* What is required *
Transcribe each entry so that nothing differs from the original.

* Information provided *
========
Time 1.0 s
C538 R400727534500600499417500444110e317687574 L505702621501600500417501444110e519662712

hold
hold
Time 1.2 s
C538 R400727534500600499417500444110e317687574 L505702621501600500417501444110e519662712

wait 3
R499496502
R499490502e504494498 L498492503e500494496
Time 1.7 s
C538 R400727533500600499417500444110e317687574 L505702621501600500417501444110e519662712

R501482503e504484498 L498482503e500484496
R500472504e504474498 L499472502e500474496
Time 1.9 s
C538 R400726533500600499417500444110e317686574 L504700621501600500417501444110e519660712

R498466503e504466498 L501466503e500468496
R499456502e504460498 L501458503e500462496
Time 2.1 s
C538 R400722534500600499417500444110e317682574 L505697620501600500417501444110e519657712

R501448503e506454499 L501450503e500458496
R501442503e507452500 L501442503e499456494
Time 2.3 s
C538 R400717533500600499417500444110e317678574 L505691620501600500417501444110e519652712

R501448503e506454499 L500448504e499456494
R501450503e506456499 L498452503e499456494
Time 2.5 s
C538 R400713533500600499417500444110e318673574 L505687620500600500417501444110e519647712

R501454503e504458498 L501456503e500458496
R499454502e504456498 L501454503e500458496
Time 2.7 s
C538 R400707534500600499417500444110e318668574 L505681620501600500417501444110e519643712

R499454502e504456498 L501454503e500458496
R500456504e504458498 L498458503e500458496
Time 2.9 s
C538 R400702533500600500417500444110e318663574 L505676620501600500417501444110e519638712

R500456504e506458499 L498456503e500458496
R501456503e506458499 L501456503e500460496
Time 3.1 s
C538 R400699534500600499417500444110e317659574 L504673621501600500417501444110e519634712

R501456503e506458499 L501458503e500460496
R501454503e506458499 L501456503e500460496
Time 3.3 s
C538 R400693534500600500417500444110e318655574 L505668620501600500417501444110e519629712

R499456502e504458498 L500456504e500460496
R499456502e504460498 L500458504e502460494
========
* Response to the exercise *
Time 1.0 s
C538 R400727534500600499417500444110e317687574 L505702621501600500417501444110e519662712

hold
hold
Time 1.2 s
C538 R400727534500600499417500444110e317687574 L505702621501600500417501444110e519662712

wait 3
R499496502
R499490502e504494498 L498492503e500494496
Time 1.7 s
C538 R400727533500600499417500444110e317687574 L505702621501600500417501444110e519662712

R501482503e504484498 L498482503e500484496
R500472504e504474498 L499472502e500474496
Time 1.9 s
C538 R400726533500600499417500444110e317686574 L504700621501600500417501444110e519660712

R498466503e504466498 L501466503e500468496
R499456502e504460498 L501458503e500462496
Time 2.1 s
C538 R400722534500600499417500444110e317682574 L505697620501600500417501444110e519657712

R501448503e506454499 L501450503e500458496
R501442503e507452500 L501442503e499456494
Time 2.3 s
C538 R400717533500600499417500444110e317678574 L505691620501600500417501444110e519652712

R501448503e506454499 L500448504e499456494
R501450503e506456499 L498452503e499456494
Time 2.5 s
C538 R400713533500600499417500444110e318673574 L505687620500600500417501444110e519647712

R501454503e504458498 L501456503e500458496
R499454502e504456498 L501454503e500458496
Time 2.7 s
C538 R400707534500600499417500444110e318668574 L505681620501600500417501444110e519643712

R499454502e504456498 L501454503e500458496
R500456504e504458498 L498458503e500458496
Time 2.9 s
C538 R400702533500600500417500444110e318663574 L505676620501600500417501444110e519638712

R500456504e506458499 L498456503e500458496
R501456503e506458499 L501456503e500460496
Time 3.1 s
C538 R400699534500600499417500444110e317659574 L504673621501600500417501444110e519634712

R501456503e506458499 L501458503e500460496
R501454503e506458499 L501456503e500460496
Time 3.3 s
C538 R400693534500600500417500444110e318655574 L505668620501600500417501444110e519629712

R499456502e504458498 L500456504e500460496
R499456502e504460498 L500458504e502460494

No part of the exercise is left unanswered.